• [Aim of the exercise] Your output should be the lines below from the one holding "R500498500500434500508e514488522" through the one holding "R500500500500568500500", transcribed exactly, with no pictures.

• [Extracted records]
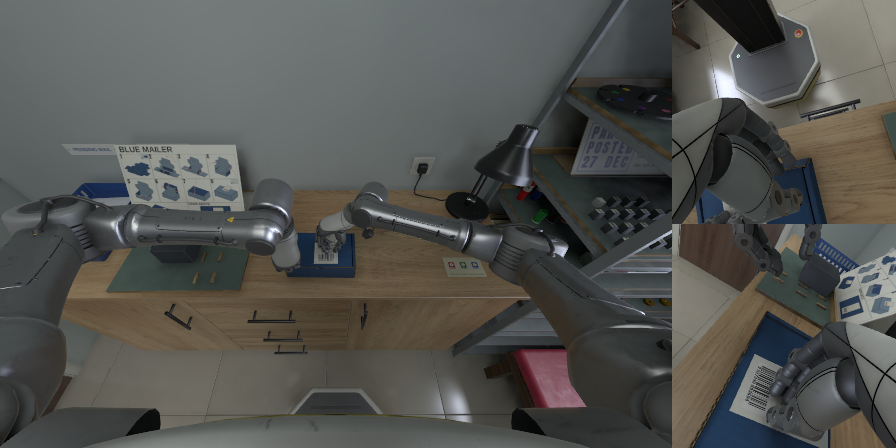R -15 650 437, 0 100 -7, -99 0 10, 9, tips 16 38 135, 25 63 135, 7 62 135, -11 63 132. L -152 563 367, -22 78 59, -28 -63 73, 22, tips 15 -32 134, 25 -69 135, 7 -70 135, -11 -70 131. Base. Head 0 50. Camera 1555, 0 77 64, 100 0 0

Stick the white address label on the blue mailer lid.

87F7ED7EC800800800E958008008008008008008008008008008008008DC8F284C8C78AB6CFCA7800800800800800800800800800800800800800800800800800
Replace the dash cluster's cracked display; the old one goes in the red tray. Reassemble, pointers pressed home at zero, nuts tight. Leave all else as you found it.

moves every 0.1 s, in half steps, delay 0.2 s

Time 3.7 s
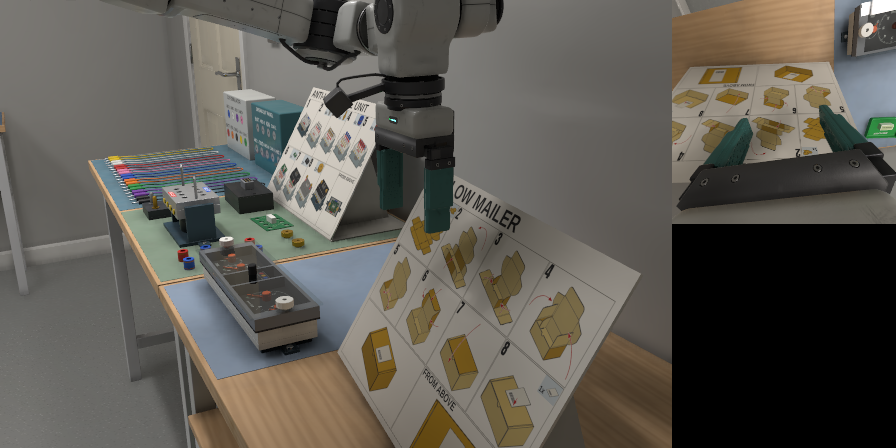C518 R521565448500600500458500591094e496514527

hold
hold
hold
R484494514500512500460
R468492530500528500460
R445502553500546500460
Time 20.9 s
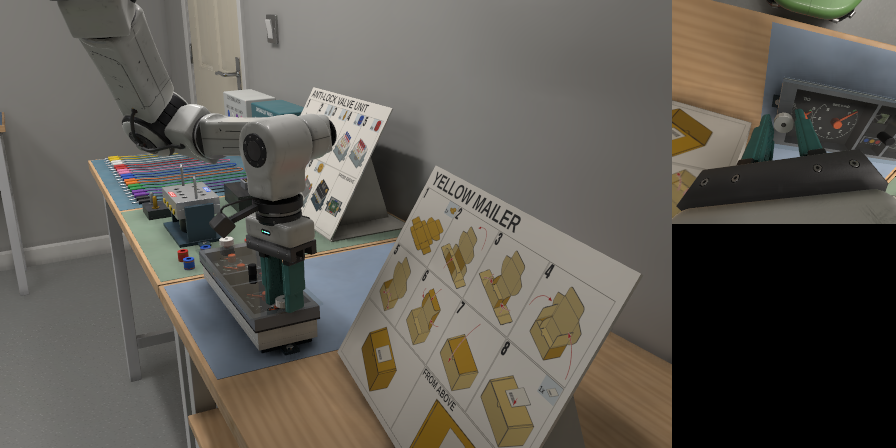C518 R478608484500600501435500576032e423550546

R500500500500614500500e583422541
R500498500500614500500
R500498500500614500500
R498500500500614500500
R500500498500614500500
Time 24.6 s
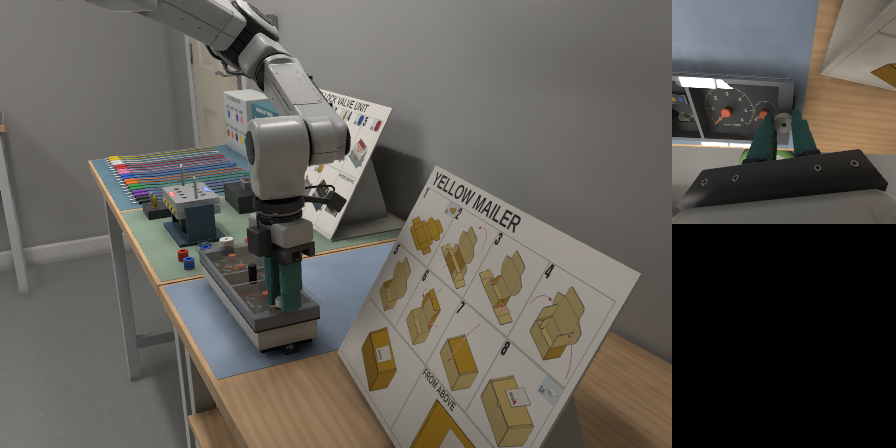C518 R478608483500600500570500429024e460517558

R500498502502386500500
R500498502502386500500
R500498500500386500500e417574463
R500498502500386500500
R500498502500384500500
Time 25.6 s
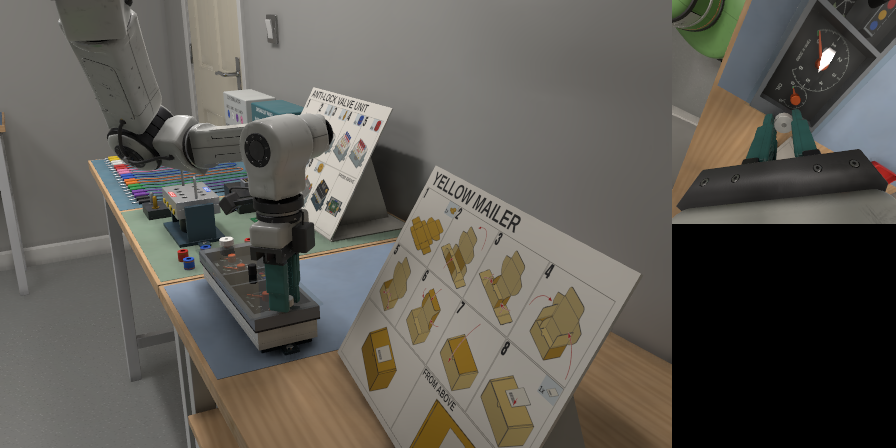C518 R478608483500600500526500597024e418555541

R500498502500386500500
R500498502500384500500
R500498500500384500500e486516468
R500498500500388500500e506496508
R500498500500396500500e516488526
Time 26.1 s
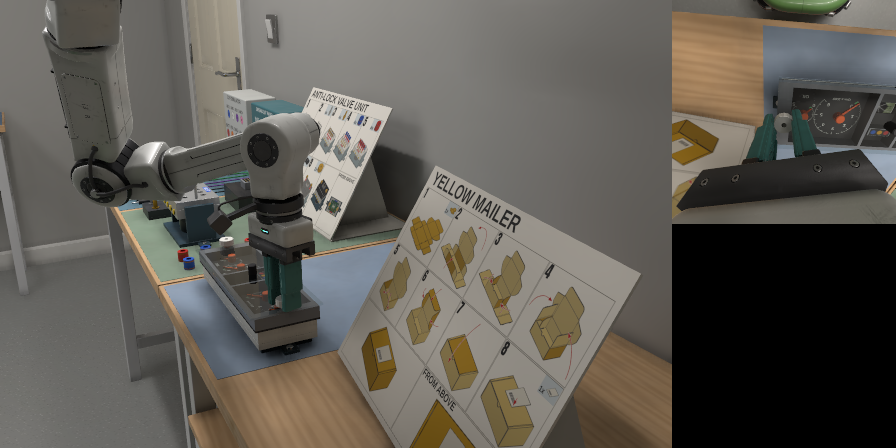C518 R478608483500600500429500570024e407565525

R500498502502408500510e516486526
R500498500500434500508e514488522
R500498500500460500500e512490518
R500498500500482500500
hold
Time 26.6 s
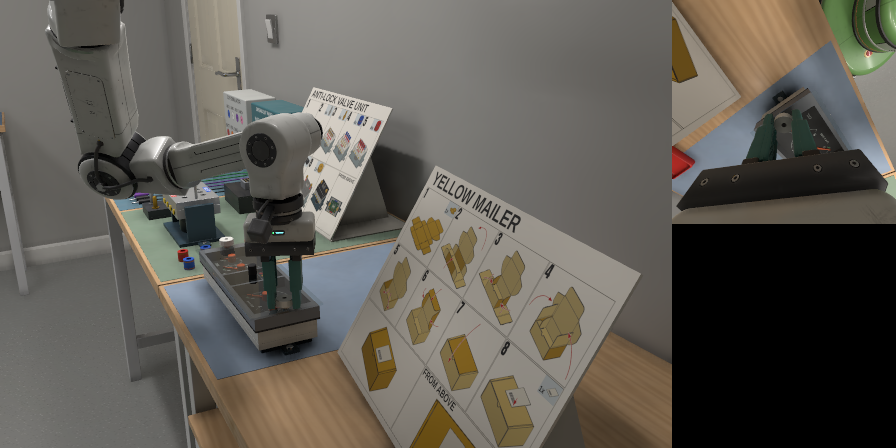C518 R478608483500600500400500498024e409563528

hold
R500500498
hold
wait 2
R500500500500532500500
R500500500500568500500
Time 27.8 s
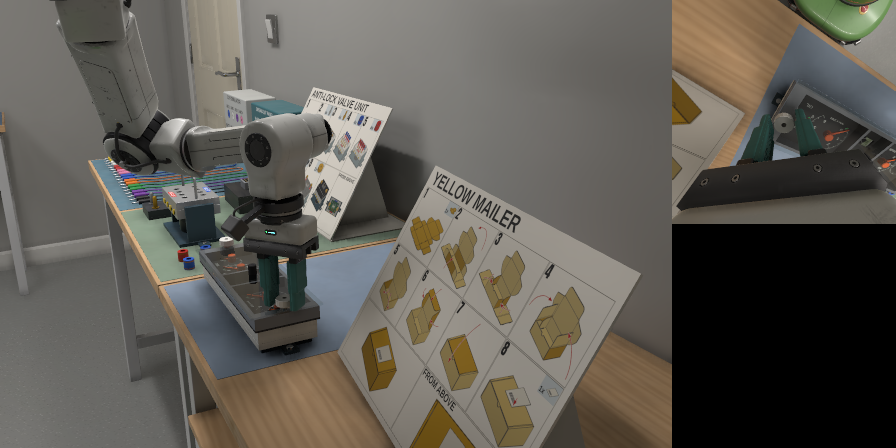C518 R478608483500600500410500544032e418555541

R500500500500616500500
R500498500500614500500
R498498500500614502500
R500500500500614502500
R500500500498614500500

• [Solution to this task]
R500498500500434500508e514488522
R500498500500460500500e512490518
R500498500500482500500
hold
Time 26.6 s
C518 R478608483500600500400500498024e409563528

hold
R500500498
hold
wait 2
R500500500500532500500
R500500500500568500500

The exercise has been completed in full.